Merging two sorted linked lists

Question

This is one of the programming questions asked during written test from Microsoft. I am giving the question and the answer that I came up with. Thing is my answer although l

Answer 1

This is my take. Unlike other solutions it identifies and skips over consecutive nodes on one list which are smaller or equal to the head node of the other list. The head of the other list is attached at the end of such sequence and the process is repeated after switching roles. This approach minimizes the number of assignments to Node.next while limiting NULL testing to single check in each iteration.

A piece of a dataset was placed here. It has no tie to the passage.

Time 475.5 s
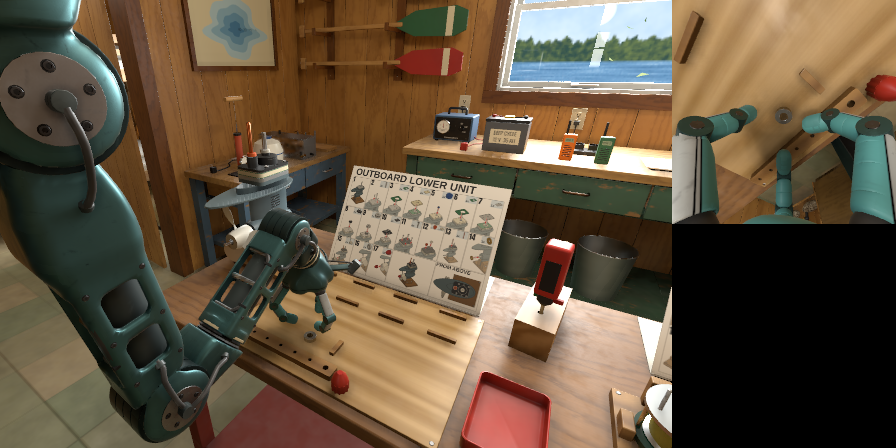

Node * merge(Node *list1, Node *list2)
{
    if (!list1) return list2;
    if (!list2) return list1;

    Node *tmp;

    // compare head nodes and swap lists to guarantee list1 has the smallest node
    if (list1->val > list2->val) {
        tmp = list2;
        list2 = list1;
        list1 = tmp;
    }

    Node *tail = list1;

    do {
        // Advance the tail pointer skipping over all the elements in the result
        // which have smaller or equal value than the first node on list2
        while (tail->next && (tail->next->val <= list2->val)) {
            tail = tail->next;
        }
        // concat list2 at tail of result and make the rest after tail list2 
        tmp = tail->next;
        tail->next = list2;
        tail = list2;
        list2 = tmp;
    } while (list2);

    return list1;
}